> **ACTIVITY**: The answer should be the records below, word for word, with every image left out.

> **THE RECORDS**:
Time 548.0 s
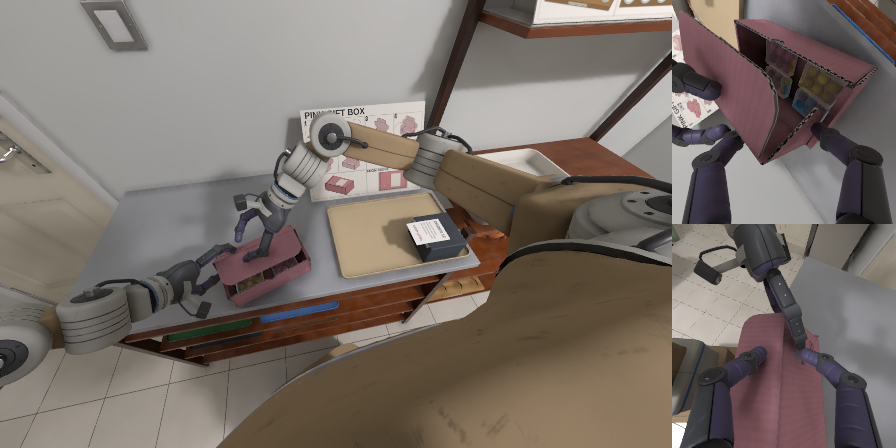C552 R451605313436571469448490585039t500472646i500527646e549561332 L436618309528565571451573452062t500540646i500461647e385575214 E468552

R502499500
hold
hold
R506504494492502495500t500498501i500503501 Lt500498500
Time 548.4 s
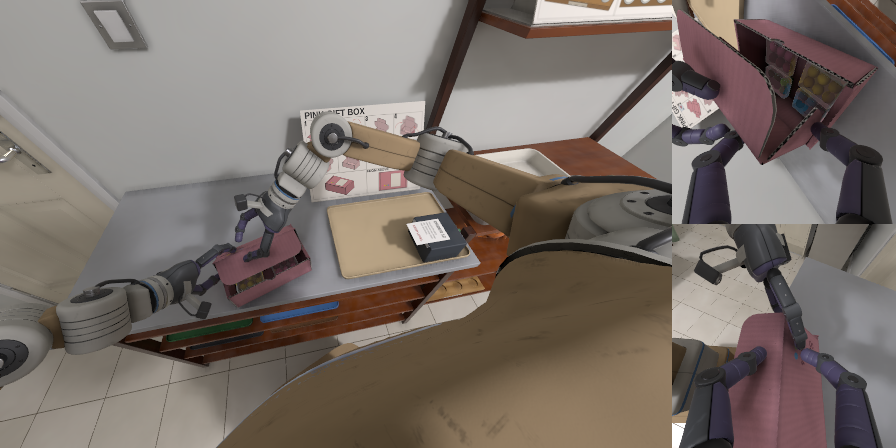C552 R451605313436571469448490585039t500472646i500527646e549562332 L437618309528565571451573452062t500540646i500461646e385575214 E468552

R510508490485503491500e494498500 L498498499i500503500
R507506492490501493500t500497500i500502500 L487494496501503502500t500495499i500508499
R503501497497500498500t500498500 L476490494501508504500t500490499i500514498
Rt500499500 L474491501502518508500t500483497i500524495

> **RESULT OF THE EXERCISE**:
Time 548.0 s
C552 R451605313436571469448490585039t500472646i500527646e549561332 L436618309528565571451573452062t500540646i500461647e385575214 E468552

R502499500
hold
hold
R506504494492502495500t500498501i500503501 Lt500498500
Time 548.4 s
C552 R451605313436571469448490585039t500472646i500527646e549562332 L437618309528565571451573452062t500540646i500461646e385575214 E468552

R510508490485503491500e494498500 L498498499i500503500
R507506492490501493500t500497500i500502500 L487494496501503502500t500495499i500508499
R503501497497500498500t500498500 L476490494501508504500t500490499i500514498
Rt500499500 L474491501502518508500t500483497i500524495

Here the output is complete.